Promoting effects of MiR-135b on human multiple myeloma cells via regulation of the Wnt/ß-catenin/Versican signaling pathway.

MicroRNA (MiR)-135b and its mediated Wnt/ß-catenin signaling pathway are involved in human malignancies. However, their roles in multiple myeloma (MM) remained poorly understood. Our study aimed to uncover their roles in MM. MiR-135b and Versican expressions were measured using quantitative real-time polymerase chain reaction (qRT-PCR). MM cell proliferation, apoptosis, migration and invasion were detected by cell counting kit-8 (CCK-8) assay, flow cytometry, wound healing assay and transwell assay, respectively. Relative expression of Wnt/ß-catenin signaling pathway-related protein was quantified by Western blot. MiR-135b was upregulated in the serum of MM patients, and miR-135b upregulation promoted MM cell proliferation, migration and invasion but suppressed apoptosis. Also, miR-135b upregulation promoted activation of Wnt/ß-catenin signaling pathway. However, downregulation of miR-135b caused an opposite effect.

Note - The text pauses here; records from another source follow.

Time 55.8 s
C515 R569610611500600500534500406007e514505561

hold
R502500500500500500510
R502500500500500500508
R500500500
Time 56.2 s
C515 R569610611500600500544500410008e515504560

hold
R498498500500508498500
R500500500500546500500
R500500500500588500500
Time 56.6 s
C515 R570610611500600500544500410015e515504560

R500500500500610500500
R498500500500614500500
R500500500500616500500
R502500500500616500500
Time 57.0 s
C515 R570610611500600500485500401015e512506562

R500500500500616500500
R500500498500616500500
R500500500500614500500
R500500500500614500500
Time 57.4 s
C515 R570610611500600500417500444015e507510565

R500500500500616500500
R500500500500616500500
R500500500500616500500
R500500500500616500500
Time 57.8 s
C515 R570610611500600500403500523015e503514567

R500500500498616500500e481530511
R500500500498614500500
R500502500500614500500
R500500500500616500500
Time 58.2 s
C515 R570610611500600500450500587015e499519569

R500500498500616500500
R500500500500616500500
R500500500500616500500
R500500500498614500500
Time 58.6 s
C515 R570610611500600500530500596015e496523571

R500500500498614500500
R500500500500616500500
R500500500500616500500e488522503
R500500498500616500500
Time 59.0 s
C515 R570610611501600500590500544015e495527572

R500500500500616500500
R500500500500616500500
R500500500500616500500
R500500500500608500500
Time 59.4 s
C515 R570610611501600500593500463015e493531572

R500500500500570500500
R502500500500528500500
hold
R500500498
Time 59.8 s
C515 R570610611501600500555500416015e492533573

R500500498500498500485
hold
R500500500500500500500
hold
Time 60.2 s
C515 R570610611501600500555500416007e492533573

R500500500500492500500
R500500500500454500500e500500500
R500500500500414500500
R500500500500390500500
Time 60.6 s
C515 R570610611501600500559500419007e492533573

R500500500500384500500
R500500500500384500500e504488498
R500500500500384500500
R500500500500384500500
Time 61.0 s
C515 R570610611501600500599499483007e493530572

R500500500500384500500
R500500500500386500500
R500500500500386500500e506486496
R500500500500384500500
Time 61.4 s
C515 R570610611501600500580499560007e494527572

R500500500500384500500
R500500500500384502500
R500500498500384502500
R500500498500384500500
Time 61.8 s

After incubating cells with miR-135b inhibitor and Wnt/ß-catenin signaling pathway agonist Lithium chloride (LiCl), which reversed the effects of downregulating miR-135b. Versican is the downstream effector of the Wnt/ß-catenin signaling pathway, and its silencing reversed the effects of LiCl on MM cells. In conclusion, miR-135b and its mediated Wnt/ß-catenin signaling pathway promoted proliferation, migration and invasion but suppressed apoptosis of MM cells through regulating Versican, providing a possible treatment for MM.